Passive acoustic detection of bearded seal vocalizations in the Southern Nansen Basin, Central Arctic Ocean
摘要
Bearded seals (Erignathus barbatus), an ice-associated species with distinctive vocalizations, serve as important bio-indicators of environmental conditions in the Arctic marine ecosystem. Typically found in areas with floating sea ice over shallow shelves, they are distributed across the Arctic Circle (Burns 1981; Kovacs 2018). This study presents general observations on the vocal presence of bearded seals in the Southern Nansen Basin (81°47’5.64” N, 22°0’16.80” E) of the Central Arctic Ocean, based on passive acoustic data collected as part of a broader oceanographic monitoring program. The analysis is limited by both temporal resolution (recordings obtained once every 36 h) and frequency bandwidth (sampling rate constrained to 4-kHz), restricting the detection of higher-frequency components of seal vocalizations.

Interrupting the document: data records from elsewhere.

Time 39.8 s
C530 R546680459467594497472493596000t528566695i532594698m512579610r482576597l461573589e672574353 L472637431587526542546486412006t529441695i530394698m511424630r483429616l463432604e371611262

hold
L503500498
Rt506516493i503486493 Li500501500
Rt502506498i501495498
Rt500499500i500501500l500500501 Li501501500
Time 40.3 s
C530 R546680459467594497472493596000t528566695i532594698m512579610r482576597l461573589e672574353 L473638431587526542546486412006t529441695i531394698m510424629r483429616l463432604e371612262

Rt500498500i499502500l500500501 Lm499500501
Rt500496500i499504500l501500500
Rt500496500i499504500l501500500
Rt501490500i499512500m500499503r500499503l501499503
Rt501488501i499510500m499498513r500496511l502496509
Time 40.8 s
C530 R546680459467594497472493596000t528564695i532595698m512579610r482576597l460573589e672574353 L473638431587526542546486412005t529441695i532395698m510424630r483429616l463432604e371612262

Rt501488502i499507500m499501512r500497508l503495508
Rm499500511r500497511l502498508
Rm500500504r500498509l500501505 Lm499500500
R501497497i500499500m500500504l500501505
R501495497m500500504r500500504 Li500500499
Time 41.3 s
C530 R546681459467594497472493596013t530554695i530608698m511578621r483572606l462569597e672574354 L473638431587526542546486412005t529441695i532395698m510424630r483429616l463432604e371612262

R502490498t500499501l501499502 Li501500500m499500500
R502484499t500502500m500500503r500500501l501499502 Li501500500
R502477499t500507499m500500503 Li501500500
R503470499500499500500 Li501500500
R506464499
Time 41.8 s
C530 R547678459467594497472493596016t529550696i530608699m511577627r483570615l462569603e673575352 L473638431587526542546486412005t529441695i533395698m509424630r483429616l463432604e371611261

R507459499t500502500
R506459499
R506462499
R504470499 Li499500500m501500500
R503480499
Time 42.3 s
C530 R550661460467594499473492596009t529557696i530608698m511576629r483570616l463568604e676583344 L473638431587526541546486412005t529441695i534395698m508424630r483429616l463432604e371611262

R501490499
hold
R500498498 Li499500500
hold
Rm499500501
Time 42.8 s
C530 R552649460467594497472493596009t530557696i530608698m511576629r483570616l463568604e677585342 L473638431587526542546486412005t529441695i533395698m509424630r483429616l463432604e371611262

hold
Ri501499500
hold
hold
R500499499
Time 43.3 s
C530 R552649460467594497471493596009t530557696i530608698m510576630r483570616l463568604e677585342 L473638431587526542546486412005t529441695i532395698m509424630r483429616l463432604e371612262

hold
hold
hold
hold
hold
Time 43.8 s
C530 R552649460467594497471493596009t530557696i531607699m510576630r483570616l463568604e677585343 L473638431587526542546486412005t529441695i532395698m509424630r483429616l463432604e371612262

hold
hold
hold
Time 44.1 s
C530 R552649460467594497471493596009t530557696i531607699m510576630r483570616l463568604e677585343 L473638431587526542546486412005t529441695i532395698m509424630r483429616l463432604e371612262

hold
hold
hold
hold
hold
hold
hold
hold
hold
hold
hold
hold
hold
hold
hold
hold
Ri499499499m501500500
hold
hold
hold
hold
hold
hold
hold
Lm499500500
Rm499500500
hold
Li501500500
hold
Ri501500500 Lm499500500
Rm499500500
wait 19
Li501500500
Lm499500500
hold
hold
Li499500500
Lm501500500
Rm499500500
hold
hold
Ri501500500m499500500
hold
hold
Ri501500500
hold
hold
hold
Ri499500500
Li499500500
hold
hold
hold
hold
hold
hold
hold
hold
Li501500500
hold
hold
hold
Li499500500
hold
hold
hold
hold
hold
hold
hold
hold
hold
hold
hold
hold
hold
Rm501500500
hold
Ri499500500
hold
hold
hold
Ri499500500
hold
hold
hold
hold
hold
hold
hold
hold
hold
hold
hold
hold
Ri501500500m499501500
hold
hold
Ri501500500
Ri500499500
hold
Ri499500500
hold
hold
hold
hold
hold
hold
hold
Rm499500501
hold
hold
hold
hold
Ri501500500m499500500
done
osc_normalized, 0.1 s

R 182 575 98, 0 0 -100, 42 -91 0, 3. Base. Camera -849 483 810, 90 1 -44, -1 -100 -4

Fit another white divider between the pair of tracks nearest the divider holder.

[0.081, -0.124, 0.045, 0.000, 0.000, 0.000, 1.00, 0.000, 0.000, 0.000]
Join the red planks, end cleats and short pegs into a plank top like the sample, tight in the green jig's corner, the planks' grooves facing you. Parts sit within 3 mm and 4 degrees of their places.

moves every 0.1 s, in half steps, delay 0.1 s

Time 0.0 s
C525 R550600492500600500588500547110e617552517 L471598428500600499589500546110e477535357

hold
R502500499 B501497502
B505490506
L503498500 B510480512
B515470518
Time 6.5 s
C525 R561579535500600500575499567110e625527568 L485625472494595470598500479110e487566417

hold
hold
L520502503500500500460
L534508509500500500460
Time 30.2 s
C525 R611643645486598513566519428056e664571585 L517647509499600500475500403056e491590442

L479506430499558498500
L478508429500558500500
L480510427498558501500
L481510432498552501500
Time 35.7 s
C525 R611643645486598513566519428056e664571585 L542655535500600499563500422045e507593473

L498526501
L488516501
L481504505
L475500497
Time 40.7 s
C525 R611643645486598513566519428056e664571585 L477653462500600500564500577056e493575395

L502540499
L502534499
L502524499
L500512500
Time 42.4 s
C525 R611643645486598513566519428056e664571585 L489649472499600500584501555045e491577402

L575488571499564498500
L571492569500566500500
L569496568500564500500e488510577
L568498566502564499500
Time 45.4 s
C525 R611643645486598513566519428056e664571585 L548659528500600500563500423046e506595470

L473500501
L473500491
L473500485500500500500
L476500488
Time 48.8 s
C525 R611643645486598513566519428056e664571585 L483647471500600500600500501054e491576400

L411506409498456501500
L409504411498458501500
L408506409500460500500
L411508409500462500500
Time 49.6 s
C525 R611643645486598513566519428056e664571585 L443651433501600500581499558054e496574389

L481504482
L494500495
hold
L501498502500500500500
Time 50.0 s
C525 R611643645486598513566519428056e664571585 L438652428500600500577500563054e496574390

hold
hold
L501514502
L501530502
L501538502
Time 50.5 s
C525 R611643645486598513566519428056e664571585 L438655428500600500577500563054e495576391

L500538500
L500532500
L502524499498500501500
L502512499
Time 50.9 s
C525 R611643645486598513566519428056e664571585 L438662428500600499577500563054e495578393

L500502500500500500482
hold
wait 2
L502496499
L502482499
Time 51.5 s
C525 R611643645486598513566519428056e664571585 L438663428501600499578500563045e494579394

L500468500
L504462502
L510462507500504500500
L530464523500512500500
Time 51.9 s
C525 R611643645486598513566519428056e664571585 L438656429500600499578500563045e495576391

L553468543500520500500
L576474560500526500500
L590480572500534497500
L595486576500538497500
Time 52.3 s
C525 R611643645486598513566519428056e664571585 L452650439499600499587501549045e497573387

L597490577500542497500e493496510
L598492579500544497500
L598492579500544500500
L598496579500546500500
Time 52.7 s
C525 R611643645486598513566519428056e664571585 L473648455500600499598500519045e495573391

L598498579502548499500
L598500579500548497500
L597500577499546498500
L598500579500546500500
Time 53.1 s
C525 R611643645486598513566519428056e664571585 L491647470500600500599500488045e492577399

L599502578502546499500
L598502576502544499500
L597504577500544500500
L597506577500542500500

Despite these limitations, the study reveals recurring patterns of vocal activity over an extended seasonal period. Two primary vocal types—trills and moans—were identified within the detectable frequency band. Trills, the male mating signals further classified into long, step, and sweep variants, were dominant throughout the dataset. Trill vocalizations resumed on April 19, 2020, and continued until early July 2020, broadly aligning with the species’ known mating period. Sparse moans were detected from October 2019 to January 2020, followed by a period of acoustic silence from February to mid-April 2020, which may correspond to seasonal behavioral shifts. These preliminary findings provide limited but valuable insight into the bearded seals vocal presence in a rarely studied deepwater Arctic environment, and highlight the potential for long-term passive acoustic monitoring even with constrained datasets.